Berdasarkan hadits tersebut kulluhum atau makan bersama itu juga merupakan salah satu ajaran dari Nabi Muhammad SAW. Oleh karena itu, tidak heran jika kemudian dilestarikan oleh para ulama tentu dengan harapan mendapat keberkahan dari makanan yang dinikmati bersama.
Sebagaimana yang telah disebutkan sebelumnya bahwa kulluhum dapat mendekatkan hati antarsesama. Tidaklah mau ikut makan dengan cara kulluhum jika dalam hatinya masih terbesit kebencian. Adakalanya seseorang merasa enggan makan dan minum menggunakan satu wadah untuk beramai-ramai (Madura: beji’en). Kulluhum dapat menghilangkan rasa beji’en tersebut. Bukankah juga dikisahkan Rasulullah saw. pernah minum dari wadah minumnya Sayyidah Aisyah ra. Lalu mengapa sebagai umatnya masih mau menyimpan rasa beji’en?
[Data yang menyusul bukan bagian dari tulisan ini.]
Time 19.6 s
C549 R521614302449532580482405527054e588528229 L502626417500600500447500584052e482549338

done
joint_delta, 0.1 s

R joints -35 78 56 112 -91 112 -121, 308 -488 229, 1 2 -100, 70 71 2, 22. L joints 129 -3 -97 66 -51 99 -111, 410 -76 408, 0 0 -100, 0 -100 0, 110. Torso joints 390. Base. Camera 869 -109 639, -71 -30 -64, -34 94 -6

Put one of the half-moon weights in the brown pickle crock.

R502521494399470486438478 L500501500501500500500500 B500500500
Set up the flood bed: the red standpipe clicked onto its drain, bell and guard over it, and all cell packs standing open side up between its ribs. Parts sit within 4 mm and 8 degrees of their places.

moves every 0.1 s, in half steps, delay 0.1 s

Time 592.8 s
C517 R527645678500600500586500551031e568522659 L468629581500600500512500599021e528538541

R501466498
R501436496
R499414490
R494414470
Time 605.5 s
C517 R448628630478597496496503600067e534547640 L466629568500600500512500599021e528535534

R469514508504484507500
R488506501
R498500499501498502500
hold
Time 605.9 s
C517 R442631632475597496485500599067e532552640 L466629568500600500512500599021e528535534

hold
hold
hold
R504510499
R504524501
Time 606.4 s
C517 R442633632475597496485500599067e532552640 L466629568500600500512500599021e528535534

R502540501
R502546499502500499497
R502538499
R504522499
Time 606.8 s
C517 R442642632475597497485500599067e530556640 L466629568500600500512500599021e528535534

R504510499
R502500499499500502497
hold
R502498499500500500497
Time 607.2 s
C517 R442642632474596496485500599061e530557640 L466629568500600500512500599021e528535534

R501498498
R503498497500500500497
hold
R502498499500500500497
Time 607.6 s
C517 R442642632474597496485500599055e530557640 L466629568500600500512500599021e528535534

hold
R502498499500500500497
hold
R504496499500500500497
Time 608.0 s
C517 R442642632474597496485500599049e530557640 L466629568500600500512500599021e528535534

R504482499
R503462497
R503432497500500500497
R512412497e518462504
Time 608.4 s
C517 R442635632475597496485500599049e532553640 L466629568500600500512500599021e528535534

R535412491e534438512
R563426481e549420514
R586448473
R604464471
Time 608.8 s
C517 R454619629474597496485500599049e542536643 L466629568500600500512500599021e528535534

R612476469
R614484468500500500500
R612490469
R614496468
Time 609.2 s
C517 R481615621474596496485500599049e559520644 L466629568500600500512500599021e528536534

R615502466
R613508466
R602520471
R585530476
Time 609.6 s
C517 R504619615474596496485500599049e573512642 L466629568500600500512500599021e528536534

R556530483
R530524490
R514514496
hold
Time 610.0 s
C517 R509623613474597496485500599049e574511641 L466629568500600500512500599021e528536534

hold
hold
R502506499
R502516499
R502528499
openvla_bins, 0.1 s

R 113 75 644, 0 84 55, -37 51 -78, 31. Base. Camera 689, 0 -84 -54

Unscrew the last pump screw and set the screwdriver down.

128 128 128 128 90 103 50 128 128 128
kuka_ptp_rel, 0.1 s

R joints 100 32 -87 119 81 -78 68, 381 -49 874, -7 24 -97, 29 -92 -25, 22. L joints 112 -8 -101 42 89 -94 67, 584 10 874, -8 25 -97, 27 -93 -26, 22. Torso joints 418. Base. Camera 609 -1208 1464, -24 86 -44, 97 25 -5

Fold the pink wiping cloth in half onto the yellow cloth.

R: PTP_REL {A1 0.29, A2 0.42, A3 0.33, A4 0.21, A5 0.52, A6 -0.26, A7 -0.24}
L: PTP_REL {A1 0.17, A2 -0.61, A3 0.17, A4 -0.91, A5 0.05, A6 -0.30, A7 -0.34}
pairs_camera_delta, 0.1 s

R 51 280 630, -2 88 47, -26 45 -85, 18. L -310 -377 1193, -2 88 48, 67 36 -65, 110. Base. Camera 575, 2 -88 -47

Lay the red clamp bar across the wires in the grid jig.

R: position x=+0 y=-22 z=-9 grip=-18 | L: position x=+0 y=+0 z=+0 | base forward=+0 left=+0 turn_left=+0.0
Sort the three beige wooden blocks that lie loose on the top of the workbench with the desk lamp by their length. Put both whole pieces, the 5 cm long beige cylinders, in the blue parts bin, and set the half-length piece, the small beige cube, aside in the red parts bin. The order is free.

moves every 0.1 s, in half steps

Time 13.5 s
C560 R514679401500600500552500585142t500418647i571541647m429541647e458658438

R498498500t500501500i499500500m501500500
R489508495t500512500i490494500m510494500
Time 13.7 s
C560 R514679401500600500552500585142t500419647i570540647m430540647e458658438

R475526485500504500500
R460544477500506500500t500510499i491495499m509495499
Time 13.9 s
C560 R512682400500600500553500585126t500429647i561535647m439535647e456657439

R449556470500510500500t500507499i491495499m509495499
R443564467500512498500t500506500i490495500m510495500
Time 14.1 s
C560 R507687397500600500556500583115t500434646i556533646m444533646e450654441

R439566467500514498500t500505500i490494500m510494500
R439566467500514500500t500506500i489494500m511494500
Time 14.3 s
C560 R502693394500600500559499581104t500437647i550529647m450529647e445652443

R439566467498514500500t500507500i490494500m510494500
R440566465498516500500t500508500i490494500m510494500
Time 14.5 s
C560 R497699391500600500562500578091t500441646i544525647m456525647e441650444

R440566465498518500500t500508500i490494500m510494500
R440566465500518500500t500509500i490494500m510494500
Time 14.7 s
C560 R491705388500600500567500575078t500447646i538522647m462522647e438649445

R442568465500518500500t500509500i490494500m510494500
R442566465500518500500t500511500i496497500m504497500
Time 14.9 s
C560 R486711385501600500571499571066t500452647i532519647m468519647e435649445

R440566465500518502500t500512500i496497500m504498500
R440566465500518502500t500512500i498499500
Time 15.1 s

Hal baik lain yang tersirat dalam kulluhum ialah dapat mengikis kesombongan. Si kaya, berpangkat, tokoh terhormat, semua setara makan di wadah yang sama dengan lauk yang sama tanpa sekat dan perbedaan. Di rumah boleh saja memilih menu makan sesuai selera, tetapi kulluhum makan apa saja yang telah tersedia. Hal ini memberikan pelajaran bahwa manusia dinilai bukan berdasarkan kekayaan atau jabatannya.
Begitu banyak faedah kulluhum dengan segala kebaikan yang tersirat di dalamnya. Semoga kita semua dapat mengambil ibrah dan bisa terus melestarikan budaya kulluhum tersebut. Aamiin.